We were towed into Banff, which in all honestly is truly one of the best places to ever be stranded, where we spent eight days waiting on a new transmission to be delivered and installed. Even through some shit, the universe still has such a beautiful way of taking care of us. All of the repairs were covered by the first mechanic and we ended up with a brand new transmission and an incredible warranty. 

While in Banff we celebrated Corbin’s birthday, hiked a few mountains, floated down the crystal blue river, spent time getting to know a few locals, and visited all of the tourist shops, bars, and art exhibits. We made it home three days before needing to shoot a Michigan wedding, and despite all of the stress and anxiety of travel mishaps, we had an incredible adventure. 

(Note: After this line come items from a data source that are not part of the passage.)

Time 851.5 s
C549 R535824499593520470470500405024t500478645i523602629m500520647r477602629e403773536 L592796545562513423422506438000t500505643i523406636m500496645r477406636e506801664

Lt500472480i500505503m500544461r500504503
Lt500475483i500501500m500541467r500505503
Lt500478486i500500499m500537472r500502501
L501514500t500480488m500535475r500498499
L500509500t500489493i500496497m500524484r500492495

Recently I read a quote that stated, “If you are going through an experience, it’s because you need the lesson.” Here are a few lessons and takeaways I took from this trip:

  1. As long as I have the people that I love and my health and an open road, there is absolutely nothing that can bring me down. 

  2. Be flexible and trust the process. You are never trapped, there is always a way out, always a way home, and everything will happen exactly the way that it is supposed to. 

  3. Corbin is my rock. These little bumps have proven to me how strong our bond really is and how much weight it will take to ever break us. Between his positivity and my abundant gratitude, we’ve got a lot of full glasses to pass around. 

  4. There are so many good people everywhere. The kindness I am constantly shown in all of these places I visit is evidence of that. 

  5. I’m not tired yet, and we are going to keep this train rolling, regardless of obstacles to be faced.